I’ve been fortunate. Work has allowed me to continue working from home while Jacob is rebuilding. No scheduling headaches. It works. But as we approach the end of Grade 10, I’m increasingly stressed. Next year, his grades will be much more critical to his future. And yet he is NOT back to full strength. Nor is he showing signs of significant improvement. It’s a gradual improvement, but it is far from success. Plus somewhere in the next two years, he’s supposed to have major surgery for his legs and hips, complete 40h of volunteer work somehow, and maybe learn to drive. If he could drive himself to school, a bunch of pressure would slip away. He wouldn’t have to wait for me, nor would I have to juggle as much. We’d still have to attend appointments and other commitments, but at least school would be better covered. If he is even healthy enough to drive.
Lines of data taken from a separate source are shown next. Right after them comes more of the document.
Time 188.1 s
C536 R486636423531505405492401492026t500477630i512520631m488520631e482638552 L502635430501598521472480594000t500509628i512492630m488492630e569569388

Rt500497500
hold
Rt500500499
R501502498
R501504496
I want to help him, I want to frame the problem for him. I want to control the variables, put in place a set of solutions that I think might work. I want to reduce the uncertainty and make changes, try to fix things. I want to know how I can help instead of feeling like the only thing I can help him with is being a chauffeur. I am finding it really hard to just “be”. To let him manage things with Andrea (he responds better to Andrea, or at least, she doesn’t seem to make it worse like I do, I just stress him out).
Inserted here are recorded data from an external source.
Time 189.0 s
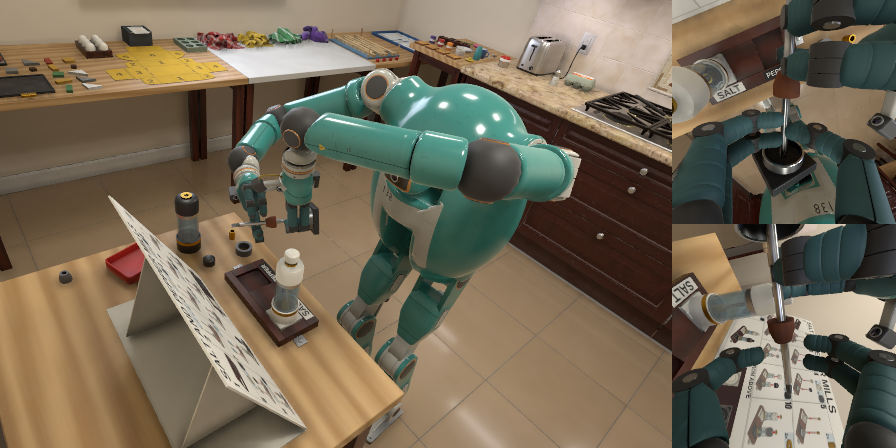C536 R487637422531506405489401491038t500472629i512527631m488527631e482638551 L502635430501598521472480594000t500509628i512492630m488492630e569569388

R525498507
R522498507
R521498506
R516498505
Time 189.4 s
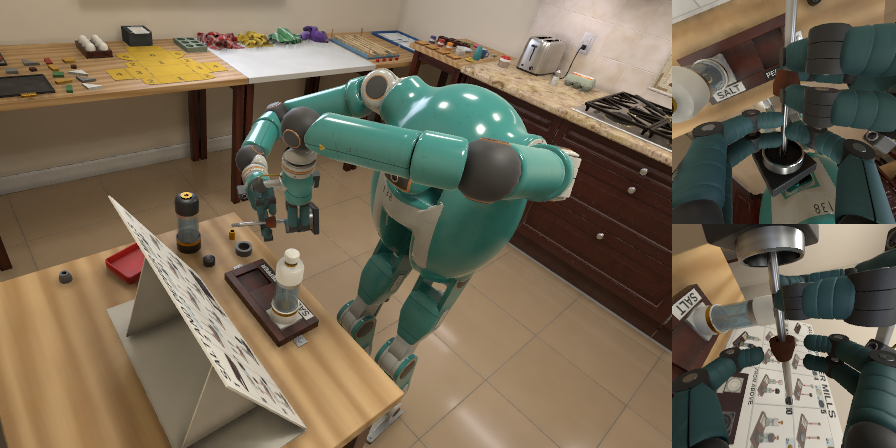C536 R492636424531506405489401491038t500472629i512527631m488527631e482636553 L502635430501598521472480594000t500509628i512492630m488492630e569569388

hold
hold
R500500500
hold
I know the right answer in terms of my role. It’s to tell him that I love him. To tell him that I believe in him, that he’s doing his best and he’s capable of whatever he sets his mind to, that he has hurdles, but he is awesome. To tell him that I will do anything he needs me to do to help him. And to get the f*** out of his way.
To let Jacob be Jacob.
The universe is full of uncertainties, and I really f***ing hate that about the universe right now. It kicked my mental health Tuesday so I took the day off on short notice. Wednesday was a little better. But like most things, it’s day by day.
Uncertainty sucks. And the rest of my emotional learning doesn’t seem to be of much help.